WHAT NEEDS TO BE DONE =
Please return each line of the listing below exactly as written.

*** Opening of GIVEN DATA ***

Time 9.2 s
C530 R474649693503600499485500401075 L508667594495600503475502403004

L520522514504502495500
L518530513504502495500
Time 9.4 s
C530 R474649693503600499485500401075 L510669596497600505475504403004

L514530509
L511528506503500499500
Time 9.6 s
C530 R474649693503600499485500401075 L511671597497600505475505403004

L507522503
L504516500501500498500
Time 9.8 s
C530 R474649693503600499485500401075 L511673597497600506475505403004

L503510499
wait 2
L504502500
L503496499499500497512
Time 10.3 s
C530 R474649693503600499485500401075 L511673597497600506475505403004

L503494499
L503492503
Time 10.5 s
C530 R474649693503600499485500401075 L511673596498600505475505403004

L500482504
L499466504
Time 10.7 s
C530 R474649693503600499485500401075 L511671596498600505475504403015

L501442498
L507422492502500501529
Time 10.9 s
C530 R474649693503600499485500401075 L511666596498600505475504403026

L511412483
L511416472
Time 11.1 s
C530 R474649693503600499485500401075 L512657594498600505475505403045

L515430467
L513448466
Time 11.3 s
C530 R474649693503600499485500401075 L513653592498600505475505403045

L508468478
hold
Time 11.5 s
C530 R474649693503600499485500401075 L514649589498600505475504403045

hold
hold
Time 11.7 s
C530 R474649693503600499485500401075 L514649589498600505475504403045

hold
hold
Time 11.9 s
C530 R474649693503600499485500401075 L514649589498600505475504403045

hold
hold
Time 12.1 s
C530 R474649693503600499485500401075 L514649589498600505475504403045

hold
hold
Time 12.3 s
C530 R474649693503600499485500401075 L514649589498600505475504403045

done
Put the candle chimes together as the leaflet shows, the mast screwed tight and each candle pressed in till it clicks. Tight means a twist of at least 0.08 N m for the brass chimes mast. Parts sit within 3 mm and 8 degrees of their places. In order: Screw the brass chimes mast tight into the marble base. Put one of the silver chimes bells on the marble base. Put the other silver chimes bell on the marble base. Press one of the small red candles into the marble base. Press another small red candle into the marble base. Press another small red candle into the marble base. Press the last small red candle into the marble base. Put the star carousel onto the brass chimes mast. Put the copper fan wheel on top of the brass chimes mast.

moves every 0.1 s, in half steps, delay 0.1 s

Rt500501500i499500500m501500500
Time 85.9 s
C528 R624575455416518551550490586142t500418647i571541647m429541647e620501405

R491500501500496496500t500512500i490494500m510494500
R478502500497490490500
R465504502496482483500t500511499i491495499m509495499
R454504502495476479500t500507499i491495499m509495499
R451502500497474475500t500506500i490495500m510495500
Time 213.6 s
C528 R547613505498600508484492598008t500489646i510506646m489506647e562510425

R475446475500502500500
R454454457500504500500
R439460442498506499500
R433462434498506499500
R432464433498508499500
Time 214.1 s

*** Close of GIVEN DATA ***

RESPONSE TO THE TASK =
Time 9.2 s
C530 R474649693503600499485500401075 L508667594495600503475502403004

L520522514504502495500
L518530513504502495500
Time 9.4 s
C530 R474649693503600499485500401075 L510669596497600505475504403004

L514530509
L511528506503500499500
Time 9.6 s
C530 R474649693503600499485500401075 L511671597497600505475505403004

L507522503
L504516500501500498500
Time 9.8 s
C530 R474649693503600499485500401075 L511673597497600506475505403004

L503510499
wait 2
L504502500
L503496499499500497512
Time 10.3 s
C530 R474649693503600499485500401075 L511673597497600506475505403004

L503494499
L503492503
Time 10.5 s
C530 R474649693503600499485500401075 L511673596498600505475505403004

L500482504
L499466504
Time 10.7 s
C530 R474649693503600499485500401075 L511671596498600505475504403015

L501442498
L507422492502500501529
Time 10.9 s
C530 R474649693503600499485500401075 L511666596498600505475504403026

L511412483
L511416472
Time 11.1 s
C530 R474649693503600499485500401075 L512657594498600505475505403045

L515430467
L513448466
Time 11.3 s
C530 R474649693503600499485500401075 L513653592498600505475505403045

L508468478
hold
Time 11.5 s
C530 R474649693503600499485500401075 L514649589498600505475504403045

hold
hold
Time 11.7 s
C530 R474649693503600499485500401075 L514649589498600505475504403045

hold
hold
Time 11.9 s
C530 R474649693503600499485500401075 L514649589498600505475504403045

hold
hold
Time 12.1 s
C530 R474649693503600499485500401075 L514649589498600505475504403045

hold
hold
Time 12.3 s
C530 R474649693503600499485500401075 L514649589498600505475504403045

done
Put the candle chimes together as the leaflet shows, the mast screwed tight and each candle pressed in till it clicks. Tight means a twist of at least 0.08 N m for the brass chimes mast. Parts sit within 3 mm and 8 degrees of their places. In order: Screw the brass chimes mast tight into the marble base. Put one of the silver chimes bells on the marble base. Put the other silver chimes bell on the marble base. Press one of the small red candles into the marble base. Press another small red candle into the marble base. Press another small red candle into the marble base. Press the last small red candle into the marble base. Put the star carousel onto the brass chimes mast. Put the copper fan wheel on top of the brass chimes mast.

moves every 0.1 s, in half steps, delay 0.1 s

Rt500501500i499500500m501500500
Time 85.9 s
C528 R624575455416518551550490586142t500418647i571541647m429541647e620501405

R491500501500496496500t500512500i490494500m510494500
R478502500497490490500
R465504502496482483500t500511499i491495499m509495499
R454504502495476479500t500507499i491495499m509495499
R451502500497474475500t500506500i490495500m510495500
Time 213.6 s
C528 R547613505498600508484492598008t500489646i510506646m489506647e562510425

R475446475500502500500
R454454457500504500500
R439460442498506499500
R433462434498506499500
R432464433498508499500
Time 214.1 s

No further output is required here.